Evenement

karpos2005-11-19



これ、今回の暴動への一つの視線だと思う。
Le Monde 11月14日、Emamnuel Toddさんへのインタビュー
Fracture Social(社会的断絶)で発言をしてきた方らしい・・・


まずこの事件の背景にある三つの段階的政治危機。

  • 2002年大統領選、二回目の投票で80%以上の票でシラク当選。
  • 今年5月のEU共同体憲法への国民投票でまさかの「ノン」。
  • 郊外のカタストロフィをどう終結、改善していけばいいのか予定がつかない。

これらの段階ごとに指導者層は脆弱になり一致を弱めている。


次に、社会・民衆層にある二つの敵対層を分析。

  • 競争社会に開かれたこの世界では現状は失業と給与下降、だから現状反対。
  • 二つ目の層は現状維持。自由貿易という避難壕こそ就業の機会を得られると現状理解。

で、三つめの層、今回火をつけている移民の少年たち。

Emmanuel Todd■車やバス、学校を焼くことは物凄い不安を引き起こしている。悪化さえしてる。それでもなお、今回起こったことに対して私は少し楽観的な解釈の方に傾いている。郊外の劣悪な状態に対して言ってるんではない。それらの地域では、一家庭の長の35%が失業してるし、就職採用の民族差別もある。しかし、私には今回の出来事そのものを見ながら、移民の子どもたちと、彼ら以外のフランス社会が、根本的に切り離されているようには見えない。私はまったくその逆と見ている。私はこの出来事を、マージナリゼーション(社会周辺化)への拒否と理解している。これらの出来事すべて、もしも移民のこの子どもたちがフランス社会の根底にある価値に内的統合していなかったら、あり得なかったのではないかと思う。たとえば「自由−平等」が一つであるといった価値とかへの統合として。逆に、もう片方の登場人物たち・・・政府の連れている警察や、地方の役人、移民以外の国民たち、彼らは苛立っているように見える、けれどもたぶん、今回の少年たちをまったくひとまとめにして全部捨ててしまうという気持ちはなかろう。
Q■つまり、あの少年たちが反抗したのは、彼らはフランスの共和国民モデルに統合して、したけれども、上手く機能していないから、ということか?
Emmanuel Todd■まさしく。私は彼らの反抗を、平等への強い憧れと読んだ。

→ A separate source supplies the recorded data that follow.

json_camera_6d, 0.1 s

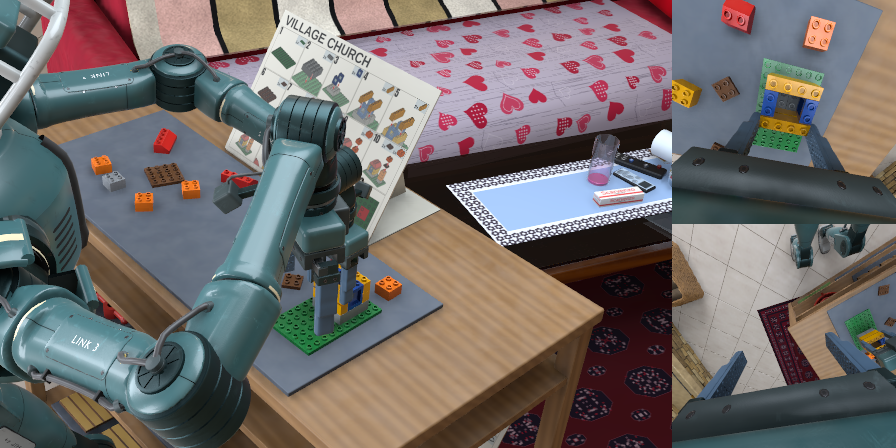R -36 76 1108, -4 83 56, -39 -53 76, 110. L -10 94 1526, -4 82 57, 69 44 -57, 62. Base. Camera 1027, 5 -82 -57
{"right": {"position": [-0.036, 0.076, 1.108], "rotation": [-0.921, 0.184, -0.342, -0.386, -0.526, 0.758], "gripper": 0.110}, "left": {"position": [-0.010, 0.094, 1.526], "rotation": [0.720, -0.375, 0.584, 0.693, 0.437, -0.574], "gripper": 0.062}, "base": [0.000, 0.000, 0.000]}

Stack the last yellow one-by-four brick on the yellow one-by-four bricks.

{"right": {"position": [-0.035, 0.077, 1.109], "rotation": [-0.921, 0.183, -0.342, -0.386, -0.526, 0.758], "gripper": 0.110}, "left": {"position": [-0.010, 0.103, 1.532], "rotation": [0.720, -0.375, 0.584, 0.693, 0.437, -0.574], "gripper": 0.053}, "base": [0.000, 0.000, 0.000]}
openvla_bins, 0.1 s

後、フランス国家がどのようにして「人間論的平等」という価値に至ったかという歴史の話になる。


これを読みながら、まさに、ガッテンうなづいた。
♪教室の窓ガラス壊してまわぁった〜少年たちは社会と切り離されていない。
彼らのその行為でつながっている。ちょっとミリタリーですかね・・・ま、いいや。


あるジャポノログさんが日本社会のフリーター傾向を、まさに日本社会の根底価値にある「恥の文化」がそれを生み出したのだとの分析を聞いた(きちんと引用なしであしからず)。正規に就職できなくてもなんとか食べたり、身の回りのことができる程度の手当てでもって、とりあえず周りの人たちには面目を持たせる(これについては私自身きちんと著書を読んでみたいと思いました、わからないでもないが異論あり)。若者たちは、社会の鏡で、社会が持っている価値をきちんと反映させて彼らなりの行動によって一貫性を示している。フランス社会にある価値、(ここでは)平等への憧れによる暴動って話になっていくのだろうか。


ま、とにかく。


Emmanuel Toddさんの分析には「友情・公共」の筋金入りという印象。